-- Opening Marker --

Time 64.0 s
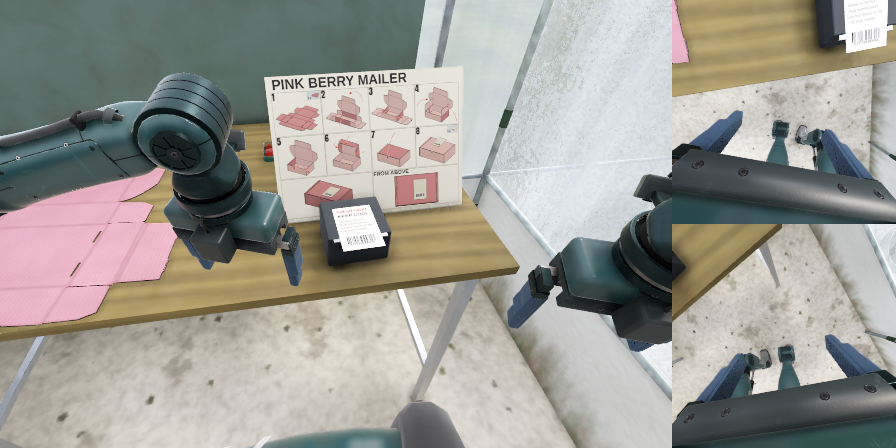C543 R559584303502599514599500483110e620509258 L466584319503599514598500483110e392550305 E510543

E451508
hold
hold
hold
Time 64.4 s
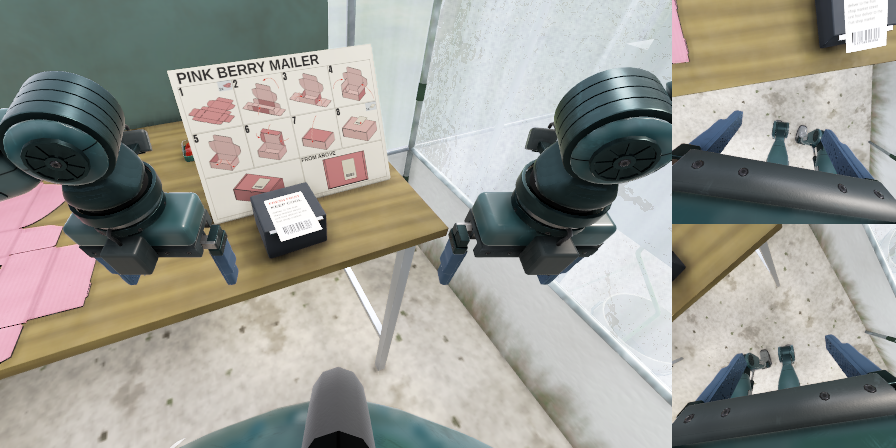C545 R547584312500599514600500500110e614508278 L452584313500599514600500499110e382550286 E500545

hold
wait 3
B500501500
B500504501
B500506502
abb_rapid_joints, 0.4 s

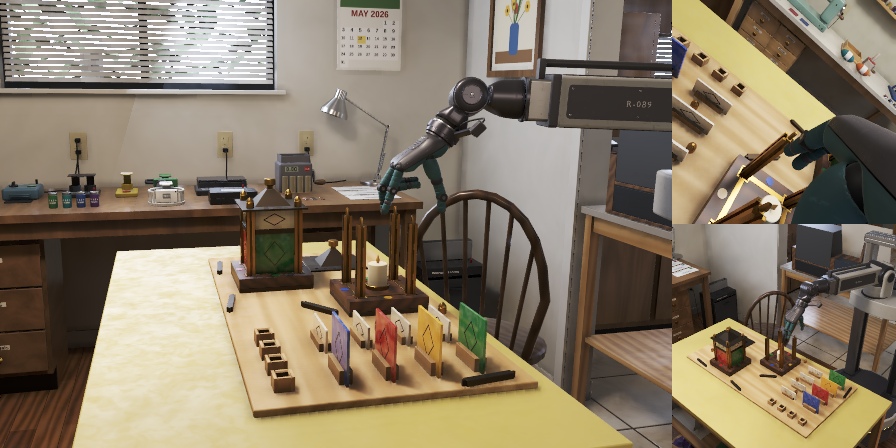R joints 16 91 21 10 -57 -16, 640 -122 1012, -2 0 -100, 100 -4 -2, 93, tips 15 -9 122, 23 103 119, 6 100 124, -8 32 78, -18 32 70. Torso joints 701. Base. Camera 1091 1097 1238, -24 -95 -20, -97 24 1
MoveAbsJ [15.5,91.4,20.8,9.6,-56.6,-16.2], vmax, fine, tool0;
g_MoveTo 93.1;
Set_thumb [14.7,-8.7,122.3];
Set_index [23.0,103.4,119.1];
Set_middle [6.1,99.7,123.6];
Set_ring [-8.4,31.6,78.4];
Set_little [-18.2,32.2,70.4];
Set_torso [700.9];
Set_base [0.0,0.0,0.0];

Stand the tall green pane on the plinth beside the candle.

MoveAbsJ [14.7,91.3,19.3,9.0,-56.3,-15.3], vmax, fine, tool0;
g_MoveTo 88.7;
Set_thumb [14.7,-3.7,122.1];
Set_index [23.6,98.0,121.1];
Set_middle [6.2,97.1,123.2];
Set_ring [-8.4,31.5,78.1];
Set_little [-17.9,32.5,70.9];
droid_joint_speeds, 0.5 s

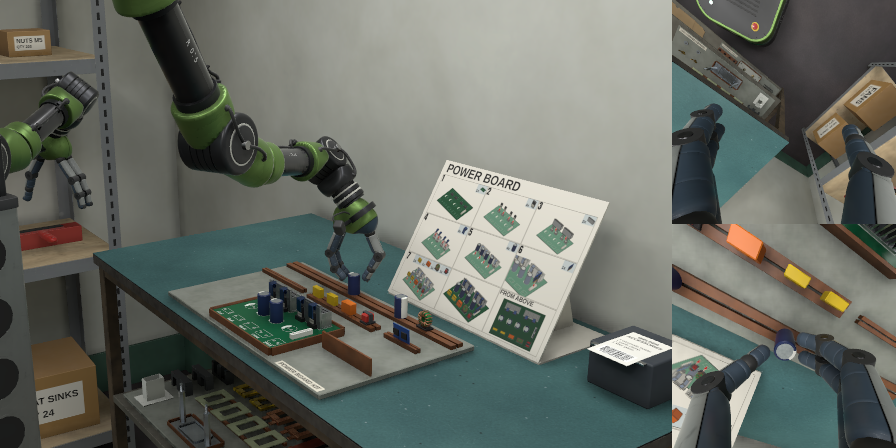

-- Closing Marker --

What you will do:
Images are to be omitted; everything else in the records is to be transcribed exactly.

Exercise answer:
Time 64.0 s
C543 R559584303502599514599500483110e620509258 L466584319503599514598500483110e392550305 E510543

E451508
hold
hold
hold
Time 64.4 s
C545 R547584312500599514600500500110e614508278 L452584313500599514600500499110e382550286 E500545

hold
wait 3
B500501500
B500504501
B500506502
abb_rapid_joints, 0.4 s

R joints 16 91 21 10 -57 -16, 640 -122 1012, -2 0 -100, 100 -4 -2, 93, tips 15 -9 122, 23 103 119, 6 100 124, -8 32 78, -18 32 70. Torso joints 701. Base. Camera 1091 1097 1238, -24 -95 -20, -97 24 1
MoveAbsJ [15.5,91.4,20.8,9.6,-56.6,-16.2], vmax, fine, tool0;
g_MoveTo 93.1;
Set_thumb [14.7,-8.7,122.3];
Set_index [23.0,103.4,119.1];
Set_middle [6.1,99.7,123.6];
Set_ring [-8.4,31.6,78.4];
Set_little [-18.2,32.2,70.4];
Set_torso [700.9];
Set_base [0.0,0.0,0.0];

Stand the tall green pane on the plinth beside the candle.

MoveAbsJ [14.7,91.3,19.3,9.0,-56.3,-15.3], vmax, fine, tool0;
g_MoveTo 88.7;
Set_thumb [14.7,-3.7,122.1];
Set_index [23.6,98.0,121.1];
Set_middle [6.2,97.1,123.2];
Set_ring [-8.4,31.5,78.1];
Set_little [-17.9,32.5,70.9];
droid_joint_speeds, 0.5 s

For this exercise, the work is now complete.